Pengaruh Dosis Campuran Herbisida Metil Metsulfuron dan Cuka Dapur terhadap Gulma Daun Lebar (Asystasia gangetica) di Perkebunan Kelapa Sawit

Penulis

  • Daniel Ananto Ananto Program Studi Agroteknologi, Fakultas Pertanian, INSTIPER Yogyakarta, Indonesia
  • Idum Satia Santi Program Studi Agroteknologi, Fakultas Pertanian, INSTIPER Yogyakarta, Indonesia
  • Abdul Mu'in Program Studi Agroteknologi, Fakultas Pertanian, INSTIPER Yogyakarta, Indonesia

Kata Kunci:

Asytasia gangetica, metil metsulfuron, cuka dapur, kelapa sawit

Abstrak

Penelitian ini didasari oleh fenomena dominansi gulma daun lebar Asystasia gangetica yang berperan sebagai kompetitor utama dan berpotensi menghambat produktivitas tanaman kelapa sawit. Penggunaan herbisida sintetis metil metsulfuron secara terus-menerus berisiko menimbulkan resistensi dan dampak lingkungan, sehingga diperlukan upaya penurunan dosis dengan penambahan adjuvan alami seperti cuka dapur (asam asetat). Penelitian ini bertujuan untuk mengetahui interaksi antara metil metsulfuron dan cuka dapur serta menentukan dosis kombinasi yang paling efektif dalam mengendalikan gulma Asystasia gangetica. Metode penelitian menggunakan percobaan faktorial yang disusun dalam Rancangan Acak Lengkap (RAL) dengan dua faktor. Faktor pertama adalah dosis metil metsulfuron (0,3 g/L; 0,4 g/L; dan 0,5 g/L) dan faktor kedua adalah dosis cuka dapur (0 ml/L; 50 ml/L; 100 ml/L; dan 150 ml/L). Parameter yang diamati adalah tingkat kerusakan gulma secara visual menggunakan skala WSSA pada 7, 14, 21, 28, 35, dan 42 hari setelah aplikasi (HSA). Hasil penelitian menunjukkan bahwa kombinasi metil metsulfuron dan cuka dapur memberikan interaksi nyata pada fase awal pengamatan (7–28 HSA) yang ditunjukkan oleh munculnya gejala kerusakan gulma berupa klorosis, nekrosis, dan terhambatnya pertumbuhan gulma. Kombinasi perlakuan metil metsulfuron 0,4 g/L dengan cuka dapur 100 mL/L menunjukkan efektivitas tertinggi dalam mempercepat kerusakan gulma. Namun demikian, pada pengamatan akhir (42 HSA) seluruh perlakuan menunjukkan tingkat kematian gulma yang sama, yaitu mati total. Hal ini menunjukkan bahwa dosis terendah metil metsulfuron (0,3 g/L) sudah efektif dalam membunuh gulma Asystasia gangetica, sedangkan penambahan cuka dapur berperan dalam mempercepat proses kerusakan gulma pada fase awal setelah aplikasi.

Referensi

Arbania, I. O., Sudirman, A., Sari, S., & Syofian, M. (2021). Efikasi Kombinasi Herbisida Metil Metsulfuron dan Asam Asetat pada Lahan Perkebunan Kelapa Sawit (Elaeis Guineensis Jacq.) Menghasilkan. Jurnal Agro Industri Perkebunan, 9(1), 23–34.

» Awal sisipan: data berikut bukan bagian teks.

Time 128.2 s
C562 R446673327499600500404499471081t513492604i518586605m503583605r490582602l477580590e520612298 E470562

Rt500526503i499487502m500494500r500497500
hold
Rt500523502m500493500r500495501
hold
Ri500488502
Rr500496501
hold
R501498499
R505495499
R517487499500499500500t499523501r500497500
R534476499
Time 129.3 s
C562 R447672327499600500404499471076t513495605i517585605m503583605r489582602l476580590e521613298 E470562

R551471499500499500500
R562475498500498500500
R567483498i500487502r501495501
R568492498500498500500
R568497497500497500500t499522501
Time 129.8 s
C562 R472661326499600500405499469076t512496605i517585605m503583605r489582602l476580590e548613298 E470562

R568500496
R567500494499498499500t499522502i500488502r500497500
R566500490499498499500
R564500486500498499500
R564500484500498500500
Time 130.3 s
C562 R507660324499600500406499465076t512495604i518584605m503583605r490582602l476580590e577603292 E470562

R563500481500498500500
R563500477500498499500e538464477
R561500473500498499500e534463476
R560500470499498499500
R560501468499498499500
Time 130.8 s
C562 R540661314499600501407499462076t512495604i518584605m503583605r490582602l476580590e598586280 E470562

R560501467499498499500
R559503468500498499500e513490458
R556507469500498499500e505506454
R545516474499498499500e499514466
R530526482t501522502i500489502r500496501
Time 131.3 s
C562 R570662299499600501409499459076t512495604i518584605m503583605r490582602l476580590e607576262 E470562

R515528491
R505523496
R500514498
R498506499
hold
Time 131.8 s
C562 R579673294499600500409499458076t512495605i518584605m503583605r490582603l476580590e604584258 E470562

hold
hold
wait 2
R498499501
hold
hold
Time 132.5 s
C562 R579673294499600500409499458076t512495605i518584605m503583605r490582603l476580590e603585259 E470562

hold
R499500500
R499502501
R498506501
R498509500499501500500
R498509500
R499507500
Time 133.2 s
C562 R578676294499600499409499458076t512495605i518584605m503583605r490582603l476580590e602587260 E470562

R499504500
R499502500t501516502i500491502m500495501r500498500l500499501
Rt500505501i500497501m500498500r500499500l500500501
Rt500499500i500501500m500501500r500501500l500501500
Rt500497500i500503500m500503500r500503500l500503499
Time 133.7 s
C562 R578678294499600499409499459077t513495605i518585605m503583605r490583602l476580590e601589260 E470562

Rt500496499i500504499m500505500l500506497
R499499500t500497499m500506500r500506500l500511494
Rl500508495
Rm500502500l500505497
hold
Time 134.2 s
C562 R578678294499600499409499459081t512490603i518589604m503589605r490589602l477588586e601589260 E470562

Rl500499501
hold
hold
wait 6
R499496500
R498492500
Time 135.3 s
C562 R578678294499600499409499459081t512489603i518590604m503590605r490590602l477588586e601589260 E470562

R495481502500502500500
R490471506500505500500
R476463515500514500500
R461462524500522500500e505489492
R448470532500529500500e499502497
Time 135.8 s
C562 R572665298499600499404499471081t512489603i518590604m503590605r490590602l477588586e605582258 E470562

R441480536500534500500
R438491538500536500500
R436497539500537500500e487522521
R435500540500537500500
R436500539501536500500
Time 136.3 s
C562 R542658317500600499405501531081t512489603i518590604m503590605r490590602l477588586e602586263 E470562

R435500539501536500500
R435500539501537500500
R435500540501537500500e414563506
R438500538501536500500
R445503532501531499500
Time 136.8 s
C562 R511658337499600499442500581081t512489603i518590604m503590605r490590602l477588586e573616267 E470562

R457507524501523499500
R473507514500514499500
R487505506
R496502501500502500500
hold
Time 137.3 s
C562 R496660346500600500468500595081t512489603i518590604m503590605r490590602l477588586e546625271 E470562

Gemilang, M. R., Pujisiswanto, H., & Sriyani, N. (2017). Peningkatan Efektivitas Cuka Dengan Penambahan Larutan Buah Lerak Terhadap Gulma Cyperus Rotundus , Eleusine Indica , Dan Synedrella Nodiflora. 5(2), 80–87.

Koriyando, V., Susanto, H., & Pujisiswanto, H. (2014). Efikasi Herbisida Metil Metsulfuron Untuk Mengendalikan Gulma Pada Tanaman Kelapa Sawit ( Elaeis guineensis Jacq .). 2(3), 375–381.

Pertanian, K. (2024). Analisis Kinerja Perdagangan Kelapa Sawit. Pusat Dan Sistem Informasi Pertanian, Sekretariat Jendral Kementerian Pertanian, 1–64.

Rannando, Salmiyati, Azmi Yudia, Fachri Ibrahim Nasution, Niswatul Khasanah, & Riky Mariandy. (2023). Identifikasi Vegetasi Gulma Pada Tanaman Menghasilkan (Tm) Kelapa Sawit Di Lahan Gambut. Jurnal Pertanian,Peternakan, Perikanan, 1(1), 61–69.

Saleh, A., Dibisono, M. Y., & Gea, S. U. (2020). Keragaman Gulma Pada Tanaman Kelapa Sawit (Elaeis Guineensis Jacq.) Belum Menghasilkan Dan Sudah Menghasilkan Di Kebun Rambutan Pt. Perkebunan Nusantara Iii Diversity. Agro Estate Jurnal Budidaya Perkebunan Kelapa Sawit Dan Karet.

Sani, H. M., Fairul, M., & Mohd, I. (2022). Acetic Acid Percentages in Natural Herbicide for Weed Control. Multidisciplinary Applied Research and Innovation, 3(2), 1–7.

Sinambela, B. R. (2024). Dampak Penggunaan Pestisida Dalam Kegiatan Pertanian Terhadap Lingkungan Hidup Dan Kesehatan. AGROTEK: Jurnal Ilmiah Ilmu Pertanian, 8(1), 76–85.

Tjitrosoedirdjo, S. S., Mawardi, I., & Tjitrosoedirdjo, S. (2016). 75 Important Invasive Plant Species in Indonesia. In SEAMEO BIOTROP (Vol. 1, Issue 1). SEAMEO BIOTROP.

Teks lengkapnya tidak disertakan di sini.